China would be ‘mistaken’ to undervalue foreign investment, says business researcher
Michael Enright says foreign-funded companies contributed one-third of China’s GDP from 2009 to 2013
It would be a mistake for the Chinese leadership under Xi Jinping to overlook the true value of foreign investment for China, according to a researcher who said the impact of foreign investment on the Chinese economy is greater than headline numbers suggest.
The message comes as Chinese authorities, after more than three decades of rapid economic development, are getting increasingly hostile to foreign investors, leading many overseas brands to scale down their China operations or pull out of the nation completely. Marks & Spencer, the British high street store, is closing all its China stores and Panasonic has ended all of its television manufacturing in China.
In his latest book, Developing China: The Remarkable Impact of Foreign Direct Investment, Michael Enright, a business professor at the University of Hong Kong and director of a consulting firm bearing his name, said foreign-funded companies contributed to a third of China’s gross domestic output from 2009 to 2013.
While actual FDI inflow now accounts for just a tiny portion of China’s total investment, foreign investors also bring in technology and ideas that are “critical” to China’s development, Enright wrote in the book.
“The question mark on China’s front is whether Chinese leaders will have an agenda to support the local economy but not close off China to international companies,” Enright said in an interview in Hong Kong.
China attracted about US$104 billion of foreign investment in the first 10 months of this year, an increase of 0.2 per cent from a year earlier, China’s commerce ministry data shows.
Enright said political reshuffles under President Xi Jinping over the next two years could persuade foreign investors to temporarily slow any entrance into China.
“What we are seeing at the central level is there are a lot of uncertainties of personnel change in 2017 and 2018,” Enright said. “That would appear to be a huge amount of caution in the decision-making, because we have upcoming changes in the Party and governments, whether it’s a bureaucrat at the provincial level or a senior decision-maker in state-owned enterprises.”
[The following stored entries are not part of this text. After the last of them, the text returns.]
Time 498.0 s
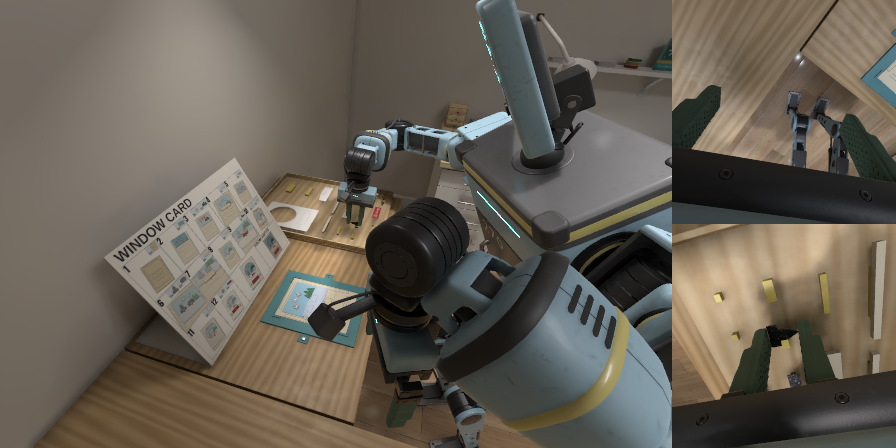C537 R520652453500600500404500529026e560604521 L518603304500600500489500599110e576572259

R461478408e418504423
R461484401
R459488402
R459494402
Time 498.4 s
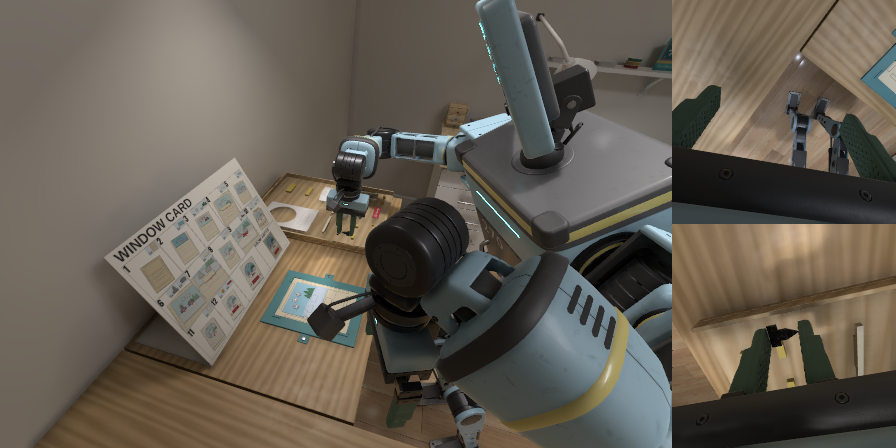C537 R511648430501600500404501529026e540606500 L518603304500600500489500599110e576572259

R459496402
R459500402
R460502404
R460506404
Under Xi’s first five-year term that ends next year, China has tilted towards enhanced state control of economic activities and harsher gestures to investors – Beijing has launched anti-corruption probes into foreign businesses, fined milk powder and auto parts makers for monopolistic practices, and ordered banks to buy less software from foreign firms such as Oracle and IBM.
Xi, arguably the most powerful Chinese leader in decades, has already made it clear that he wants state companies to dominate the Chinese economy’s key sectors, opening up highly competitive segments to foreign businesses who quickly found out they had no obvious advantages against local players.
Although China’s overall policy will not restrict foreign investments, “it’s just a matter of President Xi and people around him recognising the value of foreign investment they have brought from the past,” Enright said.
“As China is now looking for a [new] source of growth to meet its growth target, and it doesn’t want to overinvest from a domestic standpoint. I think foreign investment is quite a natural way to generate a significant portion of that growth,” he said.
China’s outbound investment has grown at a faster pace than inbound FDI. In 2015, Chinese investment in the United States surpassed that from the US, on a transaction basis, for the first time since the two countries established diplomatic relations in 1979, with real estate and entertainment industries being the latest two areas to appeal to Chinese investors wanting to catch up with their counterparts from the US, according to a recent report from New York-based consultancy Rhodium Group.